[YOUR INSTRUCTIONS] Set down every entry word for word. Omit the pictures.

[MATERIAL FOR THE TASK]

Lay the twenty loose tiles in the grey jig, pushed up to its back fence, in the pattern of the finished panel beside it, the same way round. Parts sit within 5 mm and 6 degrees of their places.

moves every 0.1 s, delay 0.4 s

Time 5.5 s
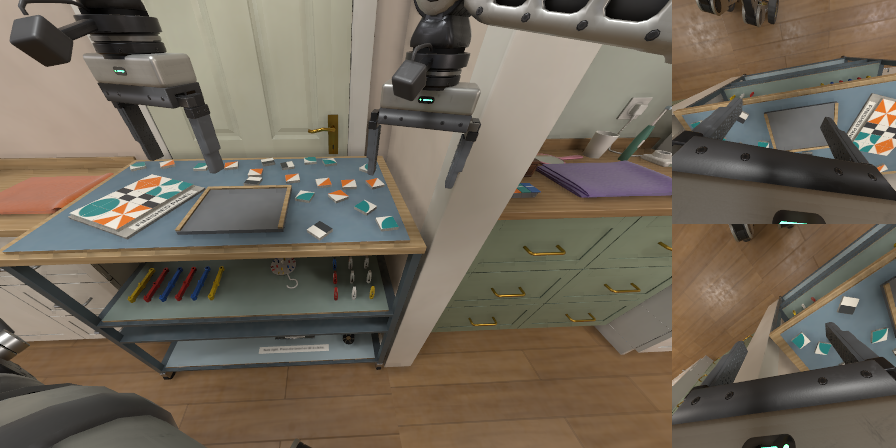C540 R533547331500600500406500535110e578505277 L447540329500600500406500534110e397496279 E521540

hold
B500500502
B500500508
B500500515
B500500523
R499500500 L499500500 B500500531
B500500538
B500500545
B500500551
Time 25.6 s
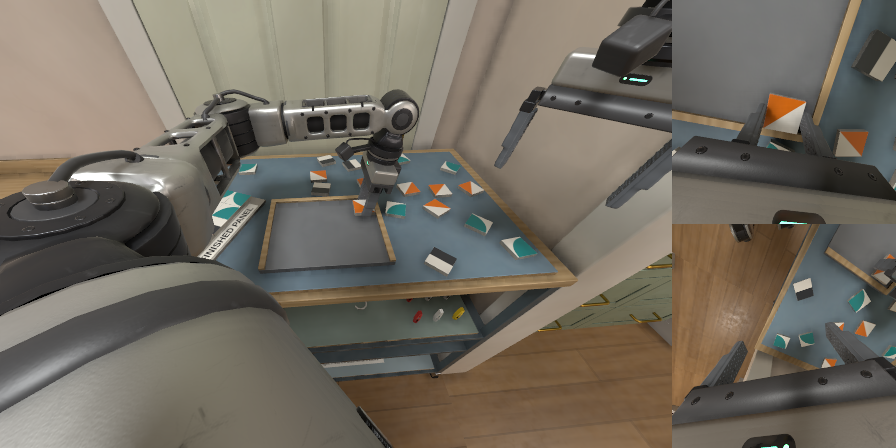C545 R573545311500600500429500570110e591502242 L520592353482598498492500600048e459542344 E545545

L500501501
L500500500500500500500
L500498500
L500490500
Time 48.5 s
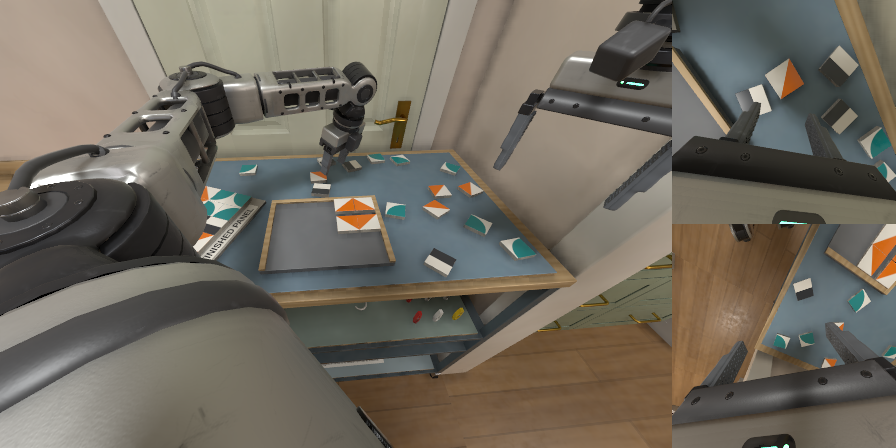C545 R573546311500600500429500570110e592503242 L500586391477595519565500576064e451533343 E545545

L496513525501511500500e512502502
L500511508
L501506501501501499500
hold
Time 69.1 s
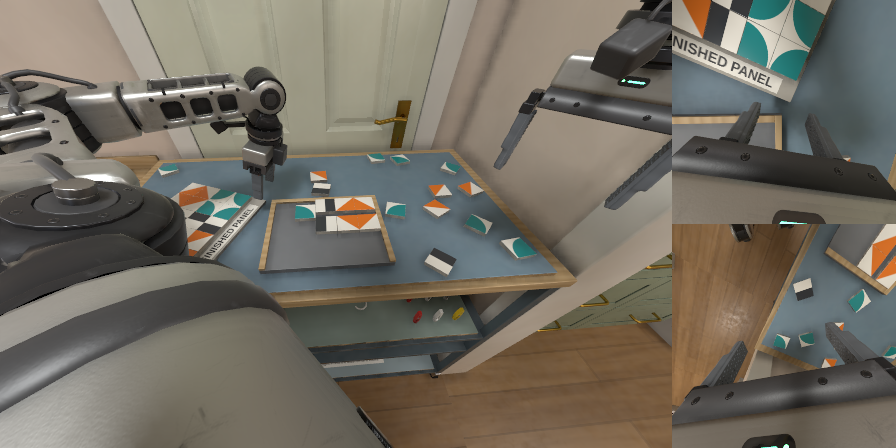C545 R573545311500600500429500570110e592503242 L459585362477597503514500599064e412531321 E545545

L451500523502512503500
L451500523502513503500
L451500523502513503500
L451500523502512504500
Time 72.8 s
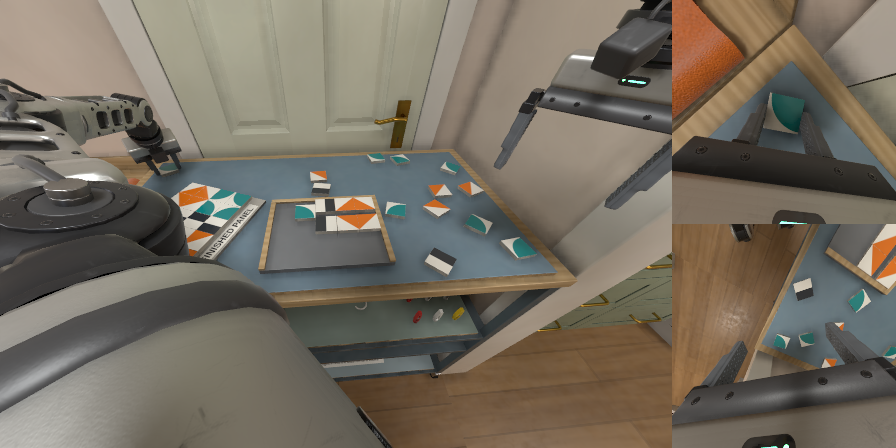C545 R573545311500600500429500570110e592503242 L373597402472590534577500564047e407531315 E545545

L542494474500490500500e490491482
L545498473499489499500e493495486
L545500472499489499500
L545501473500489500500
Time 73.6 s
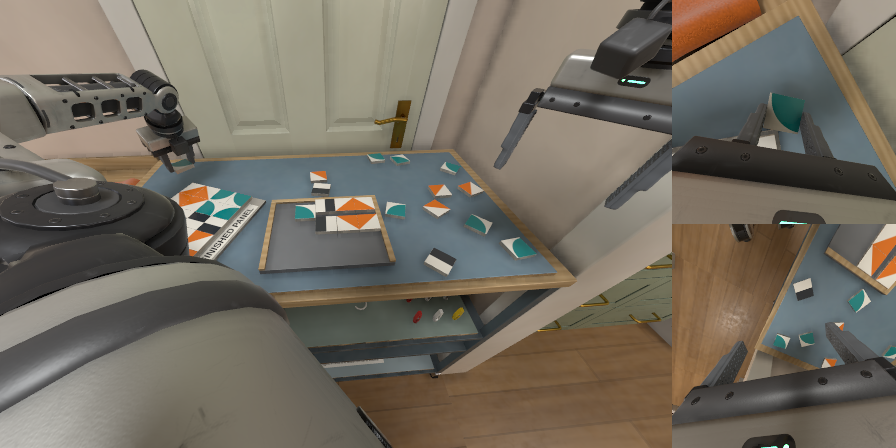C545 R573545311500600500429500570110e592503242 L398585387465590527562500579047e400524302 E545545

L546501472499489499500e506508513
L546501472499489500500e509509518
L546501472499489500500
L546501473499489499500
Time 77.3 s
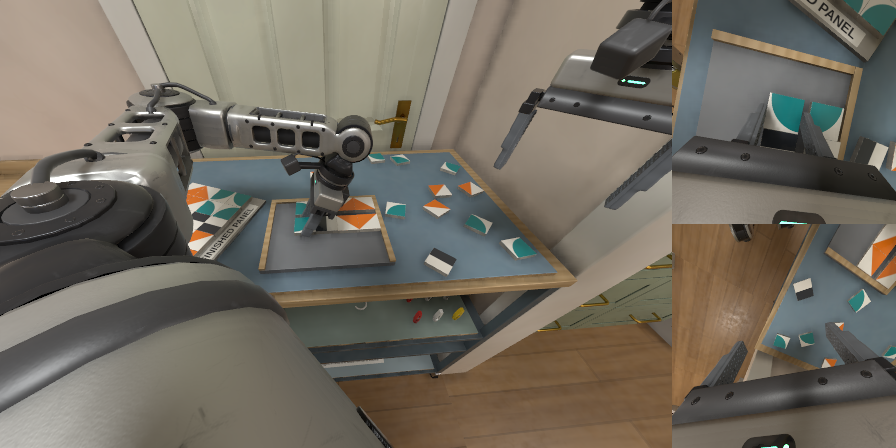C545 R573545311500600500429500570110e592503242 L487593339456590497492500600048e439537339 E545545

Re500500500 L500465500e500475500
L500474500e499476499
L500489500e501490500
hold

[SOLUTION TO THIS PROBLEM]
Lay the twenty loose tiles in the grey jig, pushed up to its back fence, in the pattern of the finished panel beside it, the same way round. Parts sit within 5 mm and 6 degrees of their places.

moves every 0.1 s, delay 0.4 s

Time 5.5 s
C540 R533547331500600500406500535110e578505277 L447540329500600500406500534110e397496279 E521540

hold
B500500502
B500500508
B500500515
B500500523
R499500500 L499500500 B500500531
B500500538
B500500545
B500500551
Time 25.6 s
C545 R573545311500600500429500570110e591502242 L520592353482598498492500600048e459542344 E545545

L500501501
L500500500500500500500
L500498500
L500490500
Time 48.5 s
C545 R573546311500600500429500570110e592503242 L500586391477595519565500576064e451533343 E545545

L496513525501511500500e512502502
L500511508
L501506501501501499500
hold
Time 69.1 s
C545 R573545311500600500429500570110e592503242 L459585362477597503514500599064e412531321 E545545

L451500523502512503500
L451500523502513503500
L451500523502513503500
L451500523502512504500
Time 72.8 s
C545 R573545311500600500429500570110e592503242 L373597402472590534577500564047e407531315 E545545

L542494474500490500500e490491482
L545498473499489499500e493495486
L545500472499489499500
L545501473500489500500
Time 73.6 s
C545 R573545311500600500429500570110e592503242 L398585387465590527562500579047e400524302 E545545

L546501472499489499500e506508513
L546501472499489500500e509509518
L546501472499489500500
L546501473499489499500
Time 77.3 s
C545 R573545311500600500429500570110e592503242 L487593339456590497492500600048e439537339 E545545

Re500500500 L500465500e500475500
L500474500e499476499
L500489500e501490500
hold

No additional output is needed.